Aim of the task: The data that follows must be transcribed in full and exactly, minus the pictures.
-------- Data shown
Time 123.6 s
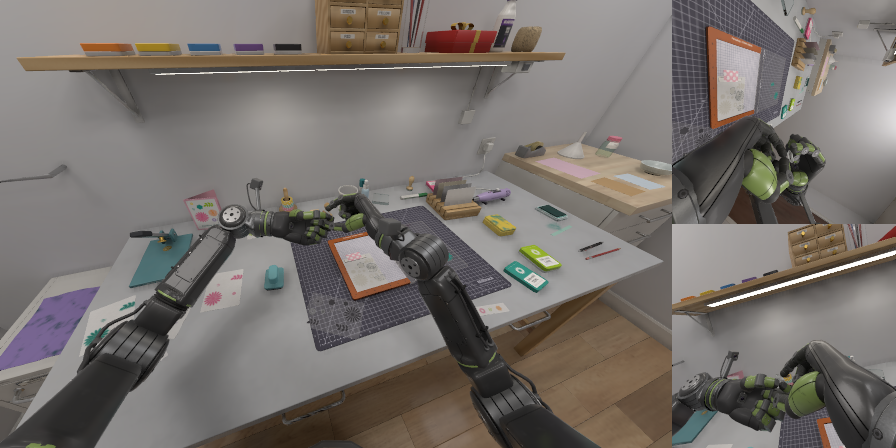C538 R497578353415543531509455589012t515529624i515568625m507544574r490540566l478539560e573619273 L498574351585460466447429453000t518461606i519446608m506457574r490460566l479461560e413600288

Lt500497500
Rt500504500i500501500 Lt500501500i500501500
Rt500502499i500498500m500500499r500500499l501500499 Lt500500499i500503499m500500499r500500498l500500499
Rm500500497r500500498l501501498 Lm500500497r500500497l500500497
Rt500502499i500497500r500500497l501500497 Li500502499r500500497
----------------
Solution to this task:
Time 123.6 s
C538 R497578353415543531509455589012t515529624i515568625m507544574r490540566l478539560e573619273 L498574351585460466447429453000t518461606i519446608m506457574r490460566l479461560e413600288

Lt500497500
Rt500504500i500501500 Lt500501500i500501500
Rt500502499i500498500m500500499r500500499l501500499 Lt500500499i500503499m500500499r500500498l500500499
Rm500500497r500500498l501501498 Lm500500497r500500497l500500497
Rt500502499i500497500r500500497l501500497 Li500502499r500500497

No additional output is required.